3. Interconnected Retail Strategy: Home Depot has made a concerted effort to focus on its integrated retail strategy, which seamlessly connects online and offline channels, making its stores more efficient. This has resulted in improved revenues and profitability, with the online space being a key driver of the impressive growth Home Depot has witnessed in recent times. In the first quarter, online traffic improved at a healthy rate, sales increased 20% versus Q1 2017, and 46% of online orders were picked up in-store. By focusing on an integrated channel strategy, Home Depot has been able to increase revenues per square foot, rather than generating revenues from new square footage. This has ensured that its existing store network is being effectively used to drive revenues.

4. Strong Macroeconomic Conditions: Unemployment is at its lowest since 2000, and wages are improving. Although interest rate hikes make mortgages more expensive, on the whole, it is indicative of a strong economy. In the second quarter (three months ended June), U.S. GDP grew at over 4%, which should result in robust growth for HD in the quarter. It was reported that building material and garden equipment sales increased 0.8% month-on-month and 6.2% year-on-year for the industry in June, which should be a positive sign for Home Depot. Strong macroeconomic conditions bode well for a company like Home Depot that is heavily reliant on the improvement of the economy.

5. Higher Transportation Costs: The company faced transportation headwinds in the first quarter which had an eight basis points negative impact on the gross margins. While Home Depot isn’t the only company facing higher transportation costs, the increasing shift toward the online space, as well as the addition of features such as same-day delivery, can result in a pressure on the gross margins through the financial year.

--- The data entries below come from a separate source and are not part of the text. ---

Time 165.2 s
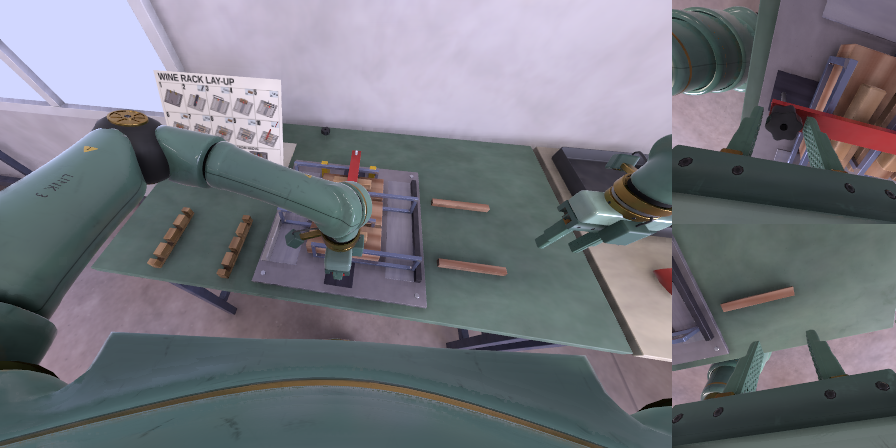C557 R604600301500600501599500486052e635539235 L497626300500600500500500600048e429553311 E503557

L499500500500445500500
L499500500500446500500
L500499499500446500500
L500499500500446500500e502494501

6. Supply Chain Investments: HD has stated its intention of investing roughly $1.2 billion into its supply chain over the next five years. Given the changing retail landscape, the company believes “a great customer experience depends on great supply chain capability.” Over the past decade, the company has made big strides in its upstream supply chain – moving product to the stores and direct fulfillment centers (DFCs) – and more recently, it has undertaken significant expenditure to build its downstream supply chain – delivering to customers directly. However, the home improvement giant feels there is still some way to go to fully leverage its upstream network, as well as build the fastest and most efficient delivery system. In this regard, some of the steps being undertaken by the company include adding 170 distribution facilities across the U.S. to reach 90% of the U.S. population in one day or less, opening 40 flatbed direct fulfillment centers to serve HD’s top 40 markets, and continuing the rollout of van and car delivery options in top urban markets in 2018.